SUMMARY OF THE INVENTION
[0012] The invention provides a process for inhalation therapy employs a pressurized unit dose package. The packaging process involves uniformly mixing a pre-weighed amount of finely divided substance with a known volume or known weight of liquid nitrogen. A uniform dispersion of the powder in the liquid nitrogen medium is obtained after mixing. Small volumetric measures of liquid may then be drawn from the liquid reservoir and deposited in the unit dose package. The package is sealed before all of the nitrogen has evaporated so that, after completion of evaporation, the container is pressurized. Alternatively, the liquefied nitrogen may be allowed to evaporate to dryness and a metered portion of a liquefied gas metered into the package, which would then be sealed prior to the liquid evaporation. The metered liquid dispersions may be deposited into any of a wide variety of individual capsules, blister packs, or other forms of packaging pre-forms. Metering and controlling the filling volume may be carried out using any of a number of well known high-speed filling line systems. A preferred method employs liquid nitrogen although, alternately, other liquefied gases may be employed.
[0013] Our co-pending application Ser. No. 09/427996, teaches the use of liquid nitrogen dispersions to provide very uniform small doses of powder packages for inhalation therapy. This method of this invention extends the utility of employing liquid nitrogen to provide a pressurized package for rapid aerosolization of medicament powders in inhalation therapy.
[0014] Inhalation therapy is carried out by loading a unit dose into an inhaler and then puncturing, slitting, or otherwise rapidly opening the pressurized package. The high velocity turbulent gas aerosolizes the medicament powder within a chamber in the inhaler and the resultant aerosol inhaled to deliver the powder to the lung.
[0015] The advantages of employing liquid nitrogen in this application include:
[0016] 1. Liquid nitrogen is chemically inert both because of its chemical makeup and extremely low temperature.
[0017] 2. Liquid nitrogen is very low in cost; high volume prices are about twenty cents per pound.
[0018] 3. Liquid nitrogen has a low viscosity, which is of value in processing and mixing.
[0019] 4. Liquid nitrogen has a very low dielectric constant, which is useful in stabilizing dispersions.
[0020] 5. The extremely low temperature of liquid nitrogen allows powders to be comminuted without fear of generating high temperatures, which might change the properties of the active ingredient.
[0021] 6. At room temperature, liquid nitrogen rapidly evaporates.
[0022] 7. The nitrogen gas realized from the evaporation of the liquid phase may be employed as an inert package atmosphere in the final product.

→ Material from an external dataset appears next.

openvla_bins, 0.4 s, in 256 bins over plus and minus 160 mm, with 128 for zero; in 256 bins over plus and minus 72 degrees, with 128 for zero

[0023] 8. Because of the inert nature of the liquid, the active pharmaceutical may be stored for long periods of time prior to packaging.
[0024] 9. Technologies for liquid nitrogen shipping, handling, storing, and carrying out processing operations, such as cryogenic grinding, are well developed.

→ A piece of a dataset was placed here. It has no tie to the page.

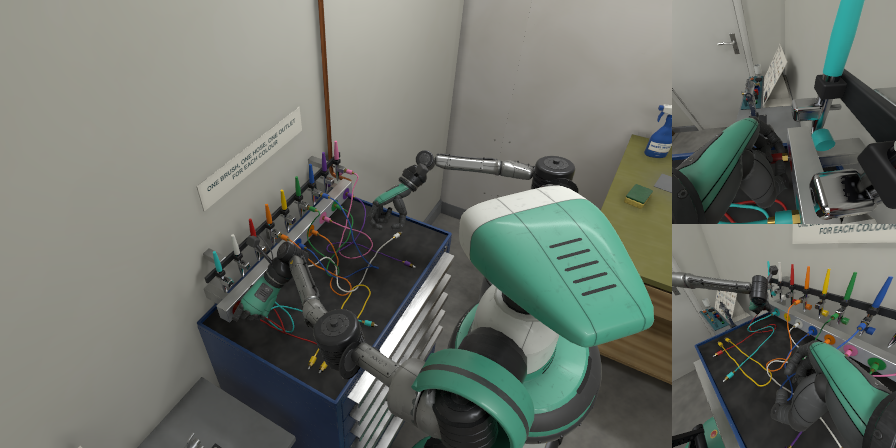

[0025] 10. A unit dose package may be sealed while still retaining a small amount of liquid nitrogen. As the package is warmed, the liquid nitrogen evaporates to pressurize the sealed package with an inert gas. The high pressure is valuable for re-aerosolizing the powder in the package when used in an appropriate inhaler.
[0026] In one embodiment of the invention, a known small mass of fine powder medicament is introduced into a known mass of liquid nitrogen that is contained in a Dewar cryostat. The mixture is stirred until the medicament powder is well dispersed. A small metered quantity of the dispersion is then introduced into a packaging blister. This operation is repeated to sequentially fill an assembly of blister packs. The liquid nitrogen is allowed to partially evaporate and the blisters sealed prior to the complete vaporization of the liquid nitrogen. A high pressure then develops in the package as the liquid nitrogen remaining in the package vaporizes. The user would insert the pressurized pack into his inhaler. During inhalation, the user would actuate a mechanism that ruptures the pack thus ejecting the powder, now completely aerosolized, into the air stream being inhaled.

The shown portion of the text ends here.